Chapter Twenty Seven.

“God liveth ever,
Wherefore, soul, despair thou never.”

Brownrig was better in mind and in body than when Allison first came, but he was far from strong. His mind was not quite clear, and it was not easy for him “to put this and that together,” in a way to satisfy himself, when the doctor went away. He was already “muddled,” as he called it, and he did the best thing he could have done in the circumstances, he shut his eyes and fell asleep.

Before he woke Allison came in, and when he looked up, he saw her sitting with her work on her lap, and yesterday’s newspaper in her hand, reading: and smiling to herself as she read.

“Weel, what’s the news the day?” said he.

Allison did not start or show the surprise she fell at being thus addressed.

“Will I read it to you?” she asked.

She read about the markets and the news of the day; but whether he were getting the good of it all or not, she could not say. When she thought she had read enough, she laid down the paper and took up her work as usual.

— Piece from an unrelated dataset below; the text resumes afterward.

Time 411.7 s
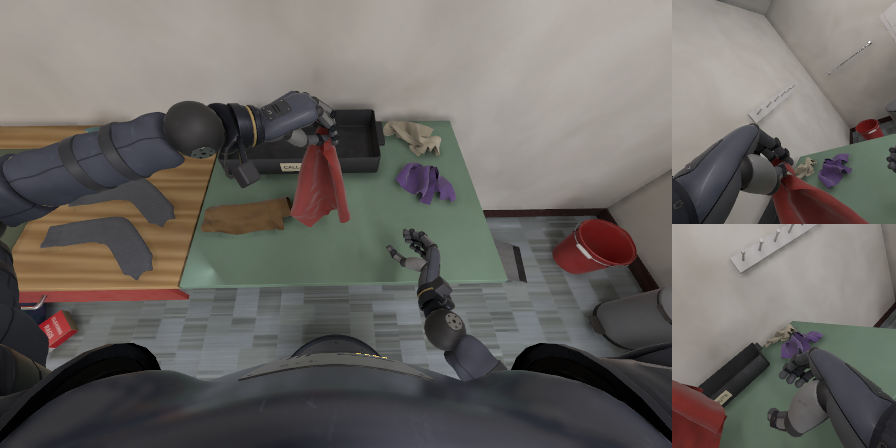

That was the beginning. All the days passed like this day for a while, except that a book took the place of a newspaper sometimes. And by and by, the best of books had a minute or two given to it—rarely more than a minute or two. Brownrig listened to that as he listened to the rest, willingly, and sometimes with interest, when she chanced to light on a part which had not been quite forgotten in the long careless years which had passed since the time his dead mother used to read it with him and his little sisters, when they were children at home. When he looked interested, or made a remark on any part of what she read, Allison went over it again, and now and then took courage to speak a word or two of Him who “bore our griefs and carried our sorrows,” and who died that we might live. He listened always in silence. Whether he was ever moved by the words could not be told, for he gave no sign.